Nun gut, ich gebe es zu: Aus mir spricht Ernüchterung. Als ich tags darauf ins Büro komme, ist alles beim Alten. Es ist, als hätte es das Weihnachtswunder nur im Traum gegeben. Draußen ist schon von Weitem ein Empfangskonzert aus Presslufthammern und Kreissägen zu hören. Drinnen steht die gewohnte Kombination aus Slalom- und Hindernislauf zwischen rot-weißem Flatterband über Werkzeuge und Farbeimer an.

Der Brunnen ist schon wieder trockengelegt, eine matte Schicht aus Staub legt sich darüber. Damit teilt er das Schicksal des Pools, der sich im Keller des Gebäudes befindet. Er ist seit Jahren gesperrt. Die Regionalregierung hat seit Langem den Auftrag, ihn renovieren zu lassen. Sie zahlt aber lieber Strafen, statt dem nachzukommen. Neuester Plan: eine Renovierung bis 2025.

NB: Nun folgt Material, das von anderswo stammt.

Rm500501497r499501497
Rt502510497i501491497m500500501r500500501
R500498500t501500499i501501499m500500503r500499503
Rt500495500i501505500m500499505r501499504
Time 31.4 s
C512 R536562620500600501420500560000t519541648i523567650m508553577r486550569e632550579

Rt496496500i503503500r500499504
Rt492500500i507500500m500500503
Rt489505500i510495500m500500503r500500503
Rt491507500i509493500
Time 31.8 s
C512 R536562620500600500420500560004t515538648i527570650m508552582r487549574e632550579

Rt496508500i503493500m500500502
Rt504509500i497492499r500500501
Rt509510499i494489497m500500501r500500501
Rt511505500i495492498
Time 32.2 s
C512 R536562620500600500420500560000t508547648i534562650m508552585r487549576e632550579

Weihnachtsstimmung am Arbeitsplatz kommt da nicht auf. In der Stadt dafür umso mehr. Vielerorts hängen Lichterketten in den Bäumen. Hell erleuchtete Lichtbögen in verschiedensten Formen und Farben sind über die Straßen gespannt. Luftballons blinken bunt. Es lässt sich schwer ausmachen, ob sie Kindern gehören oder Fremdenführern, die auch im Advent Massen von Besuchern die Stadt zeigen.

Glühbier aus Belgien

Auf dem Grote Markt im Zentrum der historischen Altstadt werfen Beamer und LEDs in der Dämmerung aufwendige Lichtshows auf die Fassaden der ehemaligen Zunfthäuser. Von dort schieben sich die Menschen weiter auf die umliegenden Weihnachtsmärkte. Die Dächer der Buden sind mit weißem Stoff überzogen, bei Temperaturen um die 10 Grad und Dauerregen leider die einzige Illusion von weißer Weihnacht.

Kulinarisch beeindrucken Gäste aus Kanada die Fritten-Nation Belgien: Sie servieren Pommes mit Bratensauce und Käsewürfeln, eines ihrer Nationalgerichte. Die Einheimischen halten mit ihrer eigenen fragwürdigen Spezialität dagegen: Glühbier.